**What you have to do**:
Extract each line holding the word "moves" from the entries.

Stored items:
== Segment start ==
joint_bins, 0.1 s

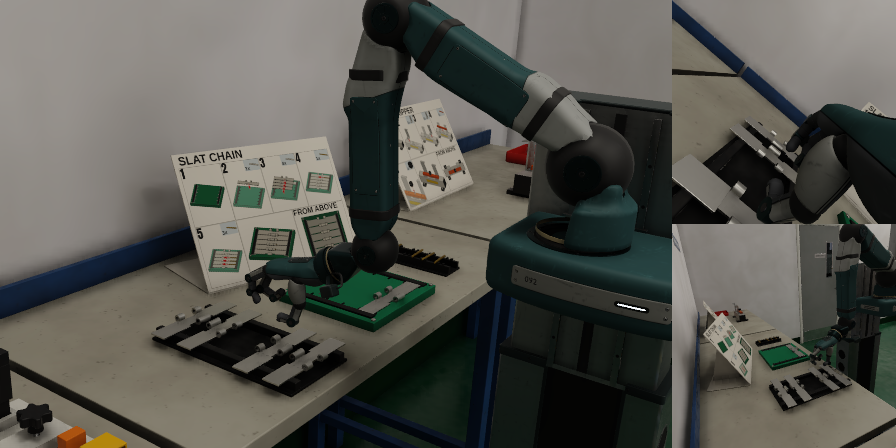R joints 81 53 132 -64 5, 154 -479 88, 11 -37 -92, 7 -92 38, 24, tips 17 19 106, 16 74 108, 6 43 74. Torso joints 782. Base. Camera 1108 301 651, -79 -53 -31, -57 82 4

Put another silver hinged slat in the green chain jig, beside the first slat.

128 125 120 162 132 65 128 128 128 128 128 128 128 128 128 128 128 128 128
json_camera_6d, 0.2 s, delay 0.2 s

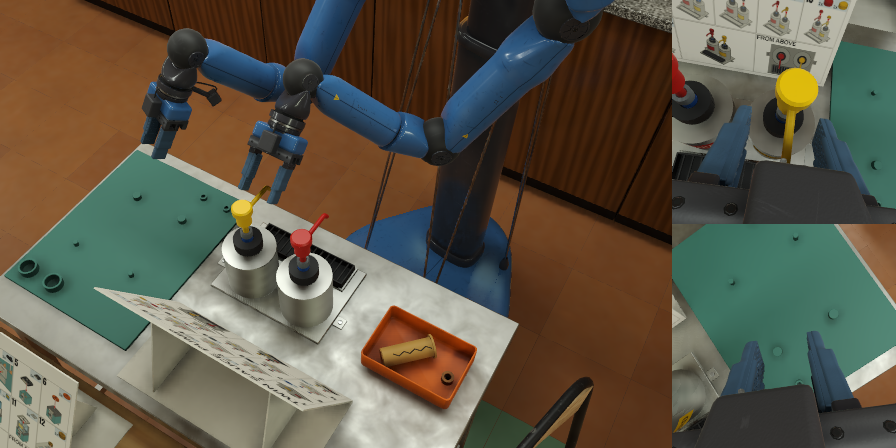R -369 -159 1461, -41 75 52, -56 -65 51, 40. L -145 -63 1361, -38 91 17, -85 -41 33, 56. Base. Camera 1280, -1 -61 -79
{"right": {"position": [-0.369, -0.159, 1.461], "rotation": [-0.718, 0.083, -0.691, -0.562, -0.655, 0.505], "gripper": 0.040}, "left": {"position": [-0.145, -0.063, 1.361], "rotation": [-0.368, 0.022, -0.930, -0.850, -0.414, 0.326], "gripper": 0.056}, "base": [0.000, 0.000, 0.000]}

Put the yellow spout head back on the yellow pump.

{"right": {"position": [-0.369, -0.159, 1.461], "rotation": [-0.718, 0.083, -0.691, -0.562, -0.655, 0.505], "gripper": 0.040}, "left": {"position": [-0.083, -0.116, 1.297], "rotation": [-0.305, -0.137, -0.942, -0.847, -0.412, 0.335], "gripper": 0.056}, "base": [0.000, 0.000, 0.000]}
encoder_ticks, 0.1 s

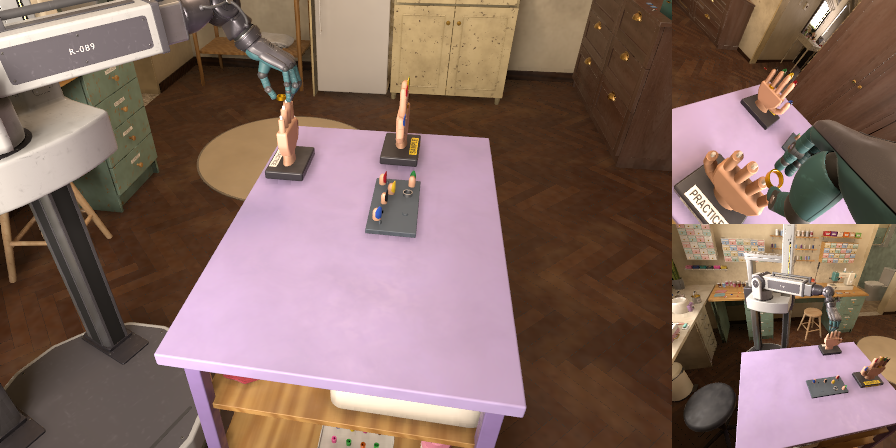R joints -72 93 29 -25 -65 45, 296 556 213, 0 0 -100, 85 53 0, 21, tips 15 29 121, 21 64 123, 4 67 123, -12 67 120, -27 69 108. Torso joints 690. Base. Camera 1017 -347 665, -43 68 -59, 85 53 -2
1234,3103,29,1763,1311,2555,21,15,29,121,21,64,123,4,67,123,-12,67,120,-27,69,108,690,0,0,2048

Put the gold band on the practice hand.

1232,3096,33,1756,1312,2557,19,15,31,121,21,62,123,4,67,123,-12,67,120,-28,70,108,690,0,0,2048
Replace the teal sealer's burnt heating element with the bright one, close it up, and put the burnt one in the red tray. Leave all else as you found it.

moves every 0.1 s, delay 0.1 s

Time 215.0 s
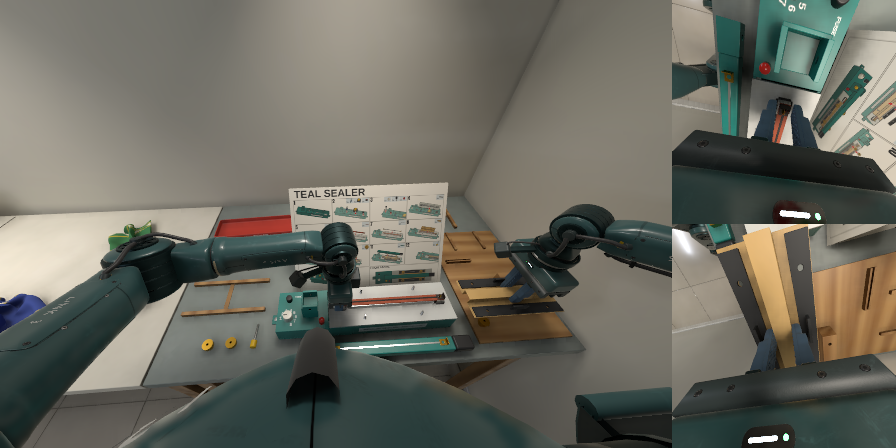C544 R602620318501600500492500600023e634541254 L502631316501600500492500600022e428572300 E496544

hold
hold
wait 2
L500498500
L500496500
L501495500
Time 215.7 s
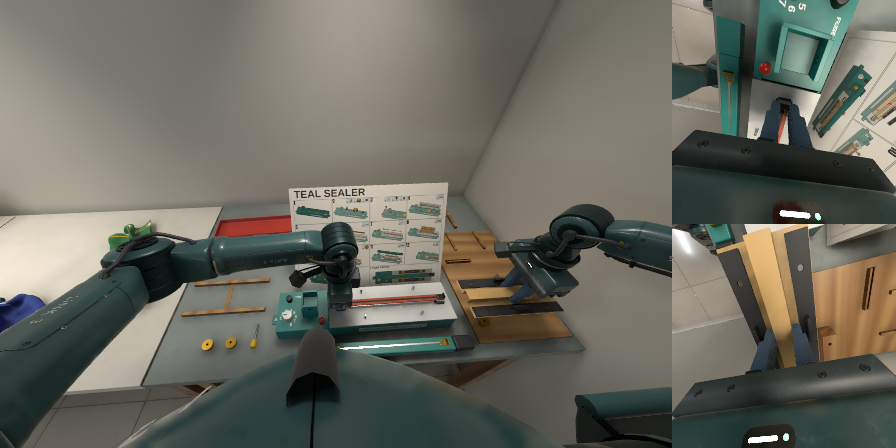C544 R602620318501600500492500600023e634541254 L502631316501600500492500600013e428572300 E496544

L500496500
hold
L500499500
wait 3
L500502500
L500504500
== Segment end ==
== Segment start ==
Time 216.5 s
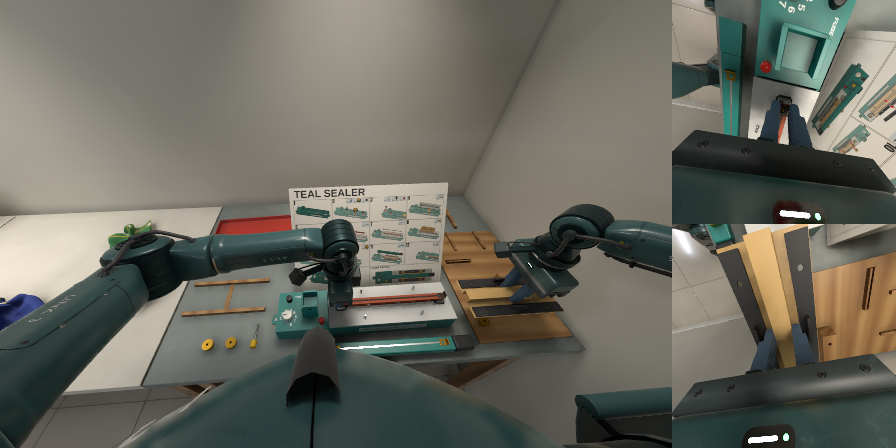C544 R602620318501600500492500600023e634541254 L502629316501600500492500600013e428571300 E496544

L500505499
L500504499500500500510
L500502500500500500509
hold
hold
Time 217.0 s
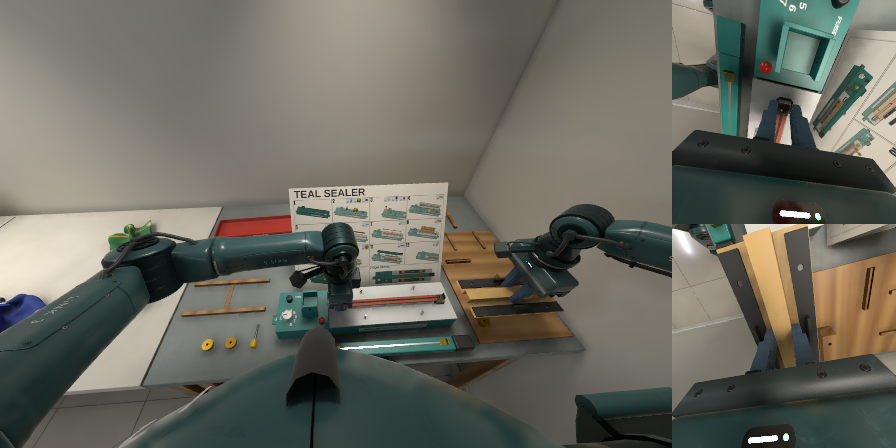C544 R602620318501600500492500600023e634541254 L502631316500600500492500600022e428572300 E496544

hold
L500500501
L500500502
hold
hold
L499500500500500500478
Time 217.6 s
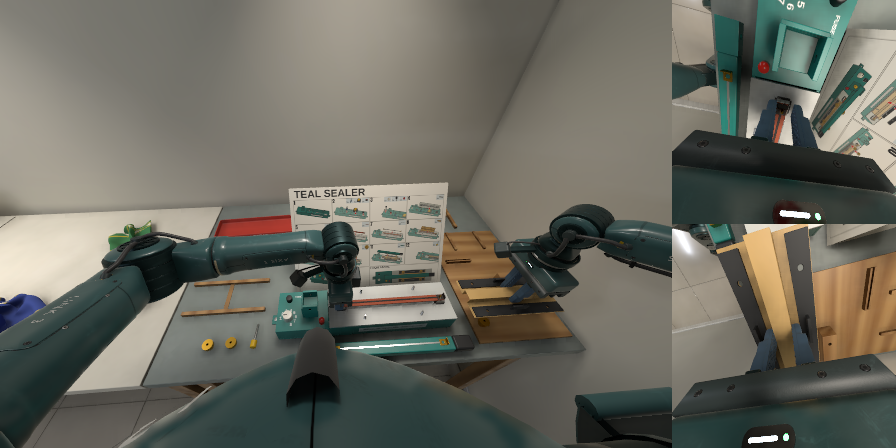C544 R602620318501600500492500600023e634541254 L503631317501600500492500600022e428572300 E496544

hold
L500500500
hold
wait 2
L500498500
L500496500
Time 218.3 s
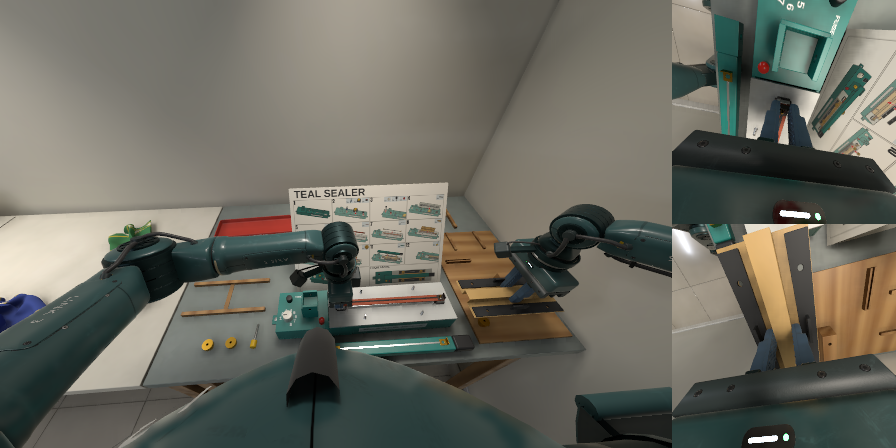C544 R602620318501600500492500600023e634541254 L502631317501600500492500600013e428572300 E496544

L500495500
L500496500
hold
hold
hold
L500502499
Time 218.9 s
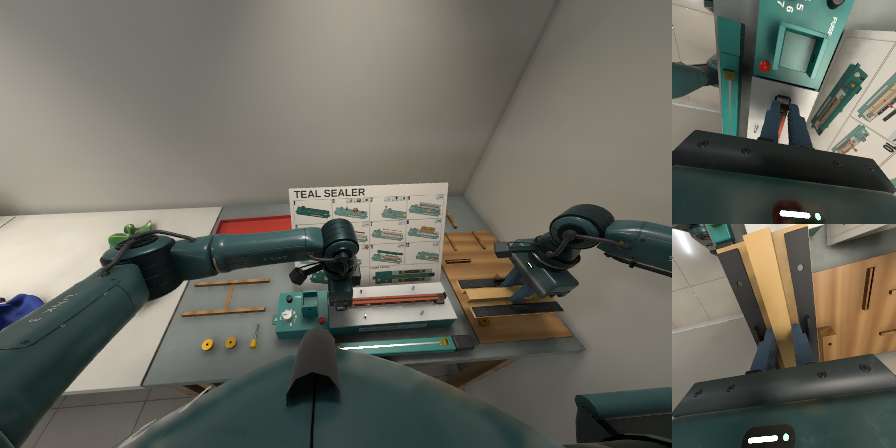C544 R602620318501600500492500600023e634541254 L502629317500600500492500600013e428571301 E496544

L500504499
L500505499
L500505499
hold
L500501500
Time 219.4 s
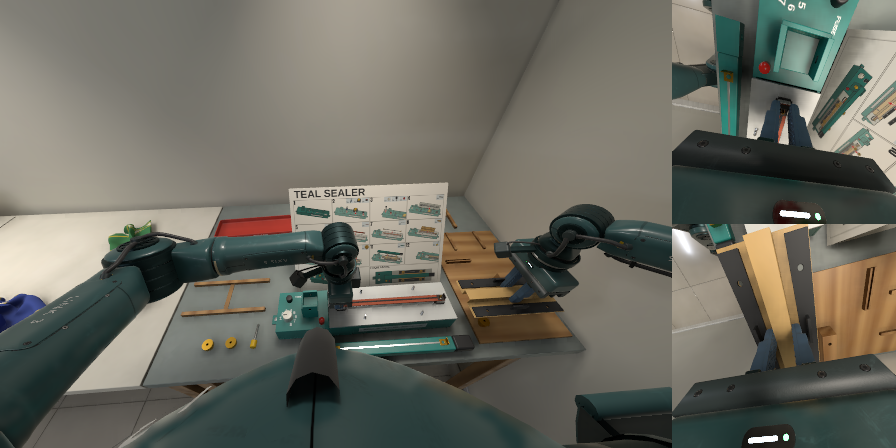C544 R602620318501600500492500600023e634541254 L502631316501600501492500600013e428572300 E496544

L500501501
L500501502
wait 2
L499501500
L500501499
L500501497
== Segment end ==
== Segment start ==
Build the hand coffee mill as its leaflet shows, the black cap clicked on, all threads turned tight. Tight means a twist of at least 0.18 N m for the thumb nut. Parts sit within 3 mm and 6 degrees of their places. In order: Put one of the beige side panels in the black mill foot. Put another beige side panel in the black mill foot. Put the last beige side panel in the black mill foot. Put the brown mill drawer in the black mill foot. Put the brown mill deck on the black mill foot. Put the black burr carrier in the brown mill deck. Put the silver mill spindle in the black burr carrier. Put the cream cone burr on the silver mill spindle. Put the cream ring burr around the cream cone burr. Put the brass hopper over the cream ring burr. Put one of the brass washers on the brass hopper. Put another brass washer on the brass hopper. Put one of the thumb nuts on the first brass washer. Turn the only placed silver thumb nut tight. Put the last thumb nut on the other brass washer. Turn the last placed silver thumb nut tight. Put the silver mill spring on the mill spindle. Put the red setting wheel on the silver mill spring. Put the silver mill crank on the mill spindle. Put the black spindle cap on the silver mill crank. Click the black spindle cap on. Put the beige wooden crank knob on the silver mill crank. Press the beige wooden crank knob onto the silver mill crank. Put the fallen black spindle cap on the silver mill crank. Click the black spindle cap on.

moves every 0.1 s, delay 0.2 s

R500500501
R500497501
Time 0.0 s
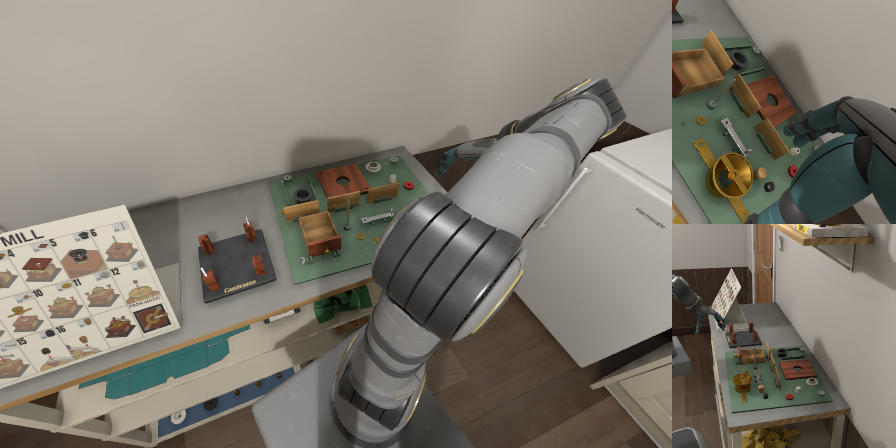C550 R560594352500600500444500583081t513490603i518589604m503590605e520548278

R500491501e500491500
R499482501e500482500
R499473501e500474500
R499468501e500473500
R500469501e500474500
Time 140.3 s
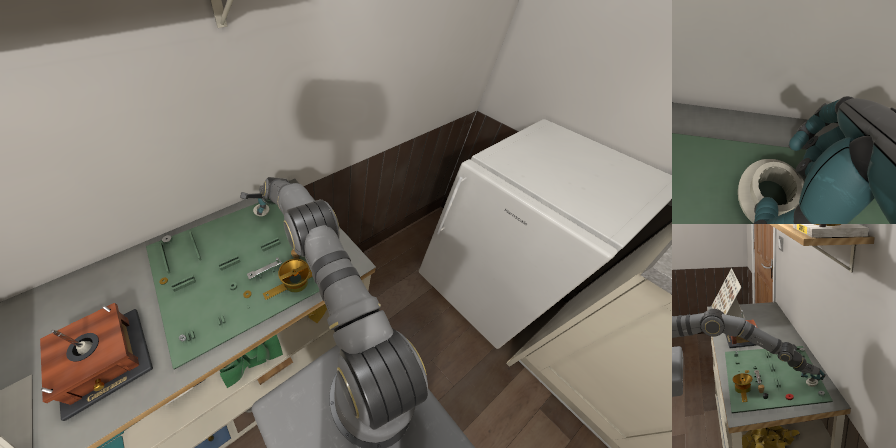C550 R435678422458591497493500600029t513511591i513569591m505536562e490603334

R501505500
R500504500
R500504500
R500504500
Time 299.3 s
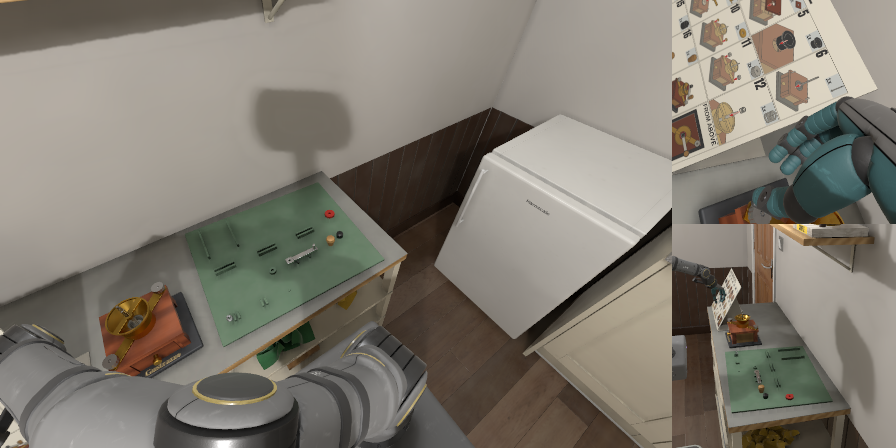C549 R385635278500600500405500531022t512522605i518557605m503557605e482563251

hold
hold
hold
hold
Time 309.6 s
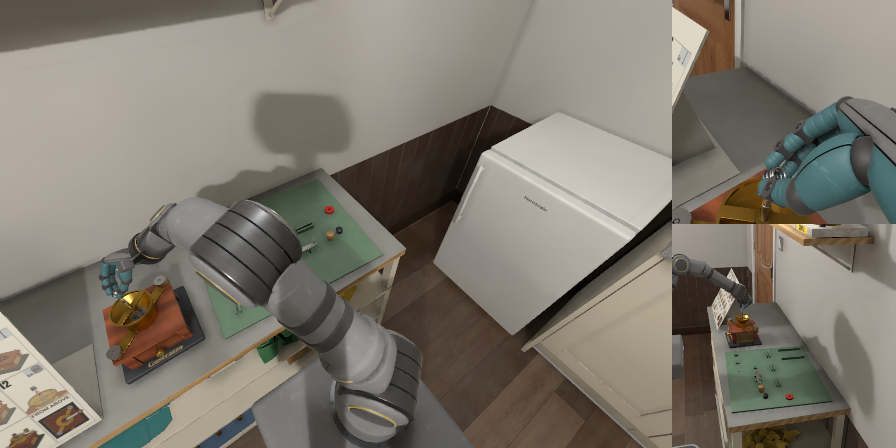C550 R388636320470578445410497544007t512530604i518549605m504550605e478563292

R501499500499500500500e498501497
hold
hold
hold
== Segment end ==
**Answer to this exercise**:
moves every 0.1 s, delay 0.1 s
moves every 0.1 s, delay 0.2 s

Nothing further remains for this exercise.